How python crawler crawls popular music on Douyin 07/09 Update SLTechnology News&Howtos

How python crawler crawls popular music on Douyin

2025-07-09 Update From: SLTechnology News&Howtos shulou NAV: SLTechnology News&Howtos > Internet Technology >

Shulou(Shulou.com)06/01 Report--

This article mainly shows you "python crawler how to crawl Douyin popular music", the content is easy to understand, clear, hope to help you solve your doubts, the following let the editor lead you to study and learn "how python crawler crawls Douyin hot music" this article.

Climb the popular music of Douyin

This is relatively simple, it's the result of the code running.

Get the URL of music at https://kuaiyinshi.com/hot/music/?source=dou-yin&page=1

Open the web page F12JF5 refresh

All you need to volunteer is the above data.

Get it according to beautifulsoup and go to the code directly.

Headers = {

'User-Agent': 'Mozilla/5.0 (Windows NT 10.0; Win64; x64) AppleWebKit/537.36 (KHTML, like Gecko) Chrome/67.0.3396.99 Safari/537.36'

}

# Save path

Save_path = "G:\\ Music\\ douyin\"

Url = "https://kuaiyinshi.com/hot/music/?source=dou-yin&page=1"

# get response

Res = requests.get (url, headers=headers)

# parsing using beautifulsoup

Soup = BeautifulSoup (res.text, 'lxml')

# Select the tag to get the maximum number of pages

Max_page = soup.select ('li.page-item > a') [- 2] .text

# Loop request

For page in range (int (max_page)):

Page_url = "https://kuaiyinshi.com/hot/music/?source=dou-yin&page={}".format(page + 1)

Page_res = requests.get (page_url, headers=headers)

Soup = BeautifulSoup (page_res.text, 'lxml')

Lis = soup.select ('li.rankbox-item')

Singers = soup.select ('div.meta')

Music_names = soup.select ('h3.tit > a')

For i in range (len (lis)):

Music_url = "http:" + lis.get ('data-audio')

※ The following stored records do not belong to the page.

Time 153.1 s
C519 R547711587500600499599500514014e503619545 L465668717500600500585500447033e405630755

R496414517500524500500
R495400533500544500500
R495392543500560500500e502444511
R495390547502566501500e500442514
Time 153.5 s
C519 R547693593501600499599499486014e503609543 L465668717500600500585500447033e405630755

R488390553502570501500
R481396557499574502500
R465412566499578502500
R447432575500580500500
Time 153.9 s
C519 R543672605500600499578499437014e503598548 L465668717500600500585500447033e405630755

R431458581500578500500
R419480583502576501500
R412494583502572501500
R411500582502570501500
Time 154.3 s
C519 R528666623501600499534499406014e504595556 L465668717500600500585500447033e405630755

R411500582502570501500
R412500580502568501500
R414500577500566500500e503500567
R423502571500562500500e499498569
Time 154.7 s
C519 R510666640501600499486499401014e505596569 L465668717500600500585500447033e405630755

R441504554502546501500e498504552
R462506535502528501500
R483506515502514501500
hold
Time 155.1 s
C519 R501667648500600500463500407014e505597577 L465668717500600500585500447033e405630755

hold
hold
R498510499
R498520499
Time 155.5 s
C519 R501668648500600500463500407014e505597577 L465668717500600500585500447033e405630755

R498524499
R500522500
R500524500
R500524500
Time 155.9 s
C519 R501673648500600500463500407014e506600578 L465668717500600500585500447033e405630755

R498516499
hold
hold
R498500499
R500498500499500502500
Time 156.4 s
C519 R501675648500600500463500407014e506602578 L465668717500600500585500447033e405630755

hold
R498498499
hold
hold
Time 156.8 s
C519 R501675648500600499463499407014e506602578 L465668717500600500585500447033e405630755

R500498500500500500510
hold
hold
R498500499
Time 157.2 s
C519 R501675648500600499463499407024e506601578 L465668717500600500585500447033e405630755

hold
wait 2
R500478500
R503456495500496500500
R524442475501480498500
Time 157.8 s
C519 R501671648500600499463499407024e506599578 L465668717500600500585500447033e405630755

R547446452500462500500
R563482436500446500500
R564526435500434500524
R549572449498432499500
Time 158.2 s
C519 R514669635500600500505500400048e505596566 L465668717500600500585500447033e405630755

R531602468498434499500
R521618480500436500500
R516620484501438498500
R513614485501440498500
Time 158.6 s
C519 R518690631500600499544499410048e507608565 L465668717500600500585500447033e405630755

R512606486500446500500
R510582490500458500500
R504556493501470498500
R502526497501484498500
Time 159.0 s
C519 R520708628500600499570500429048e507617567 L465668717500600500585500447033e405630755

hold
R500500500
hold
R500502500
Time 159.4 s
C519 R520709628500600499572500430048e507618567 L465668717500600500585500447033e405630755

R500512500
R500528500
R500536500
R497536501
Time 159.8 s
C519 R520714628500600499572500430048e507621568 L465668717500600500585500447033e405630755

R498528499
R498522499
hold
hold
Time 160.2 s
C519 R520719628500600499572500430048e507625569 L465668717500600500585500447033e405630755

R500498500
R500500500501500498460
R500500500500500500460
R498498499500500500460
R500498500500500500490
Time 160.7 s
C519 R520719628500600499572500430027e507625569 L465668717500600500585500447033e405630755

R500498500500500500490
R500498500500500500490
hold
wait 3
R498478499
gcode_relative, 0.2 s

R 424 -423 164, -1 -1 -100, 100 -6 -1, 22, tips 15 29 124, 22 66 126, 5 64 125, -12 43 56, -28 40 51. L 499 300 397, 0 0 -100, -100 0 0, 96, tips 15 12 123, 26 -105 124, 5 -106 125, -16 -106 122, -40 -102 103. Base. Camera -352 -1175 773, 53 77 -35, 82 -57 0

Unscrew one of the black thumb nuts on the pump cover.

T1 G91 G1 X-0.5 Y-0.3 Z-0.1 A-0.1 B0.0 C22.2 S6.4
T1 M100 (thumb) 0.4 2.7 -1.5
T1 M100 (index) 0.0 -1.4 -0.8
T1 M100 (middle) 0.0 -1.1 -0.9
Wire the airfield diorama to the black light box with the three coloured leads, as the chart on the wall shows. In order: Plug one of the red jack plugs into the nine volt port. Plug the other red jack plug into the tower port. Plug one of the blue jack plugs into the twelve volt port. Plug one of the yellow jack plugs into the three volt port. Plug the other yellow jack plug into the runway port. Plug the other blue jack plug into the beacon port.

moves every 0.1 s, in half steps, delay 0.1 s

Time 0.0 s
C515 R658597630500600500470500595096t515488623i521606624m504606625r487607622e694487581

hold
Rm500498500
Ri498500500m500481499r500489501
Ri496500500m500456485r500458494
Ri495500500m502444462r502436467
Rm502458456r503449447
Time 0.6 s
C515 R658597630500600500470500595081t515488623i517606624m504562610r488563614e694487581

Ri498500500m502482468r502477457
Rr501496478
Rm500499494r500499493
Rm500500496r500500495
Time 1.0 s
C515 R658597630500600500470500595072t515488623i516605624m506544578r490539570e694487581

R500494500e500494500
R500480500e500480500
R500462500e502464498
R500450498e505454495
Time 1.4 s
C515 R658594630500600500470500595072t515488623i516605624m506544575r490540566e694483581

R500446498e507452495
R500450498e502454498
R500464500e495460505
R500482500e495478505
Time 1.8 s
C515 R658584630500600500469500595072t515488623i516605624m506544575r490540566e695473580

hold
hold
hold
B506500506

Print ("title:" + music_ names.text, singers [I] .text, "link:" + music_url)

Try:

Download_file (music_url

Save_path + music_ names.text +'-'+ singers [I] .text.replace ('/','') + ".mp3")

Except:

Pass

Print ("Page {} complete ~" .format (page + 1))

Time.sleep (1)

Pass the url of the obtained file to the download function

Def download_file (src, file_path):

# response body workflow

R = requests.get (src, stream=True)

# Open the file

F = open (file_path, "wb")

# for chunk in r.iter_content (chunk_size=512):

# if chunk:

# f.write (chunk)

For data in tqdm (r.iter_content (chunk_size=512)):

# use of tqdm progress bar, for data in tqdm (iterable)

F.write (data)

Return file_path

Then there is an explanation of the workflow of the response body.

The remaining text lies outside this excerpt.